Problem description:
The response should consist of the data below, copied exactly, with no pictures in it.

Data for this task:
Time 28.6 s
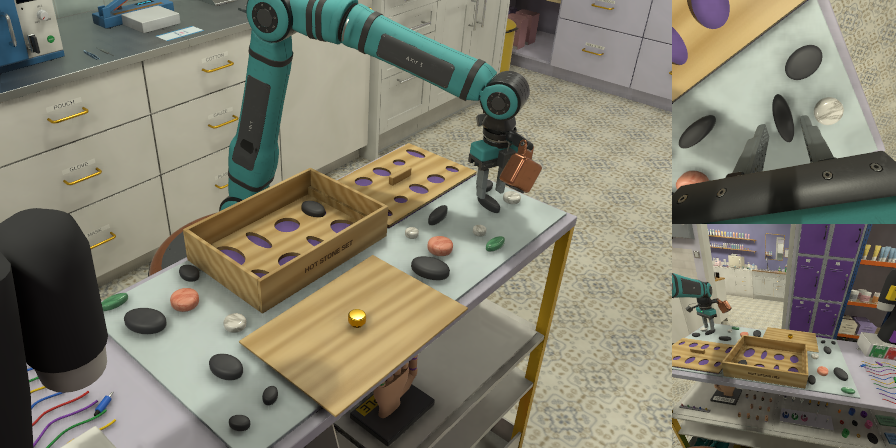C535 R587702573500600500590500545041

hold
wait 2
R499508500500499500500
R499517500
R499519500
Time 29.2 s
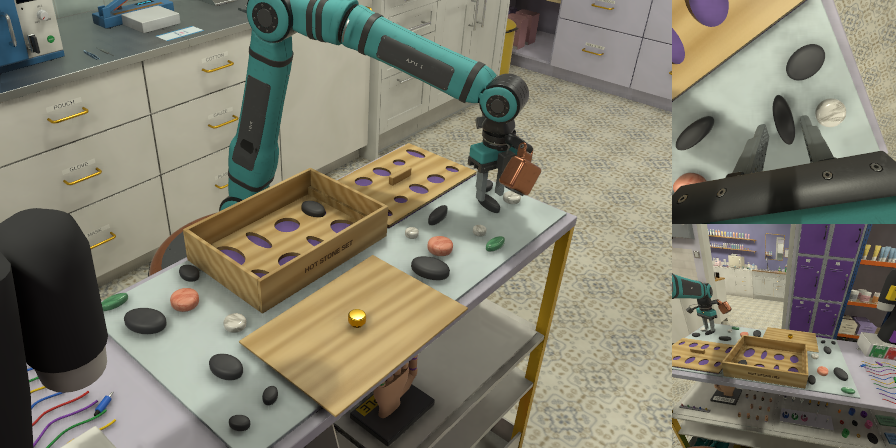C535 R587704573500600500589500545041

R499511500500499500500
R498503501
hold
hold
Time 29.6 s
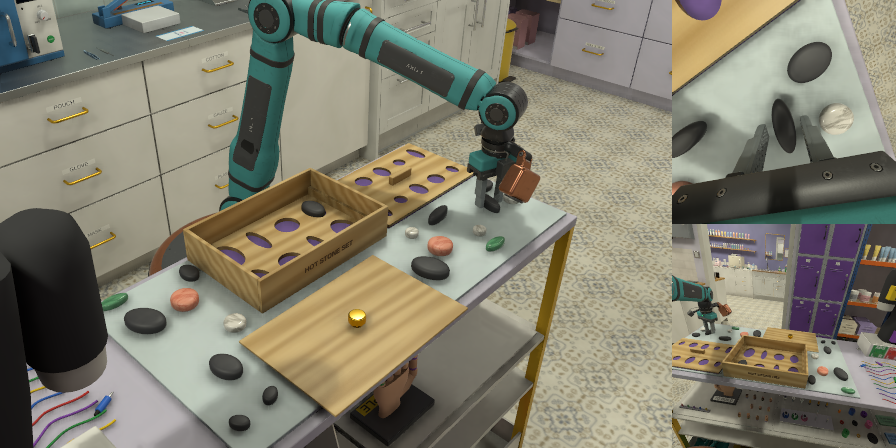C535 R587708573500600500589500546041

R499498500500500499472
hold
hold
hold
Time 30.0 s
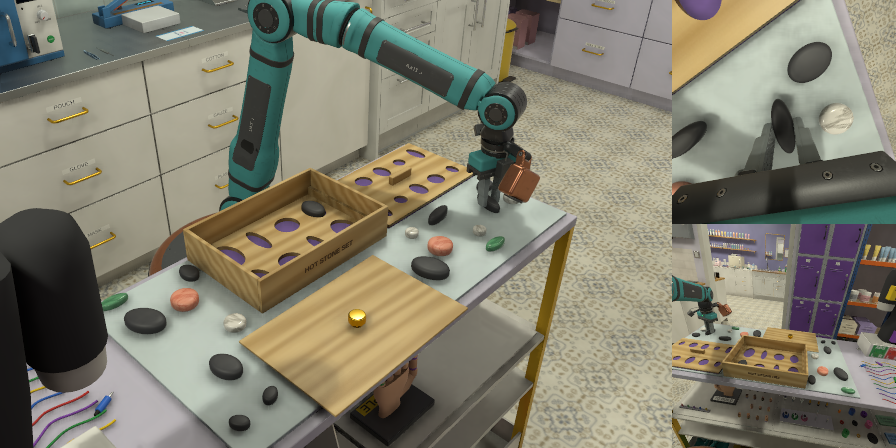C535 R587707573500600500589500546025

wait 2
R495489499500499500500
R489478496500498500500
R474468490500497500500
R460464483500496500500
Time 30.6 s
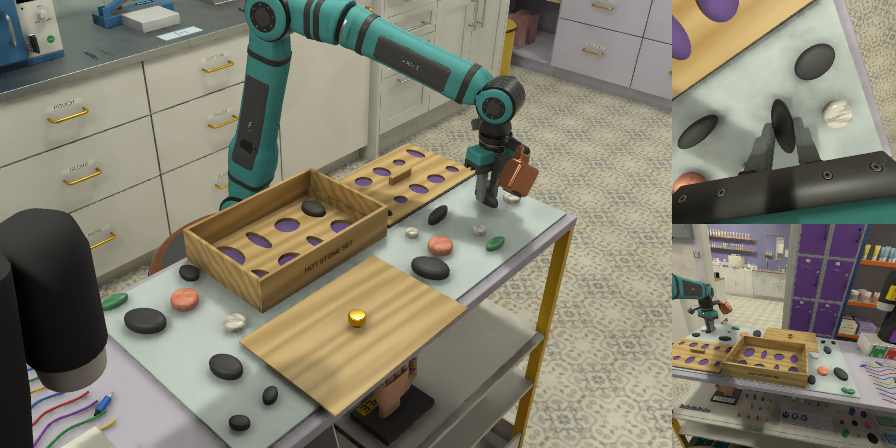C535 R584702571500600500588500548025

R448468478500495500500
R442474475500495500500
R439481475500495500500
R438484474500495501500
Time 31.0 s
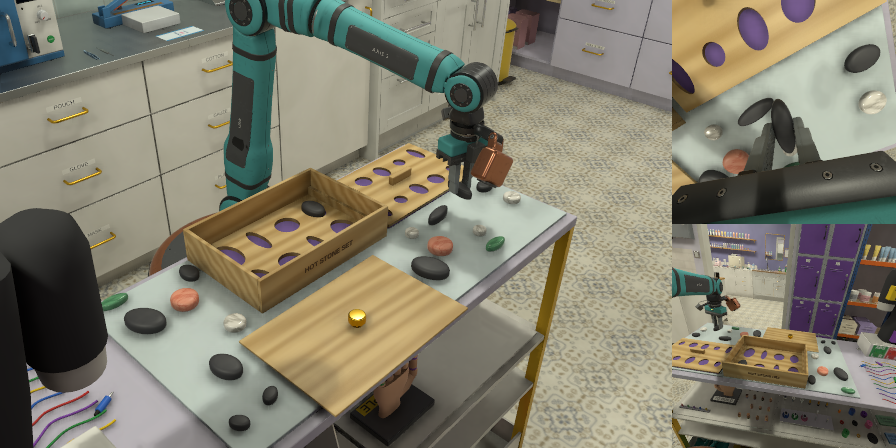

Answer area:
Time 28.6 s
C535 R587702573500600500590500545041

hold
wait 2
R499508500500499500500
R499517500
R499519500
Time 29.2 s
C535 R587704573500600500589500545041

R499511500500499500500
R498503501
hold
hold
Time 29.6 s
C535 R587708573500600500589500546041

R499498500500500499472
hold
hold
hold
Time 30.0 s
C535 R587707573500600500589500546025

wait 2
R495489499500499500500
R489478496500498500500
R474468490500497500500
R460464483500496500500
Time 30.6 s
C535 R584702571500600500588500548025

R448468478500495500500
R442474475500495500500
R439481475500495500500
R438484474500495501500
Time 31.0 s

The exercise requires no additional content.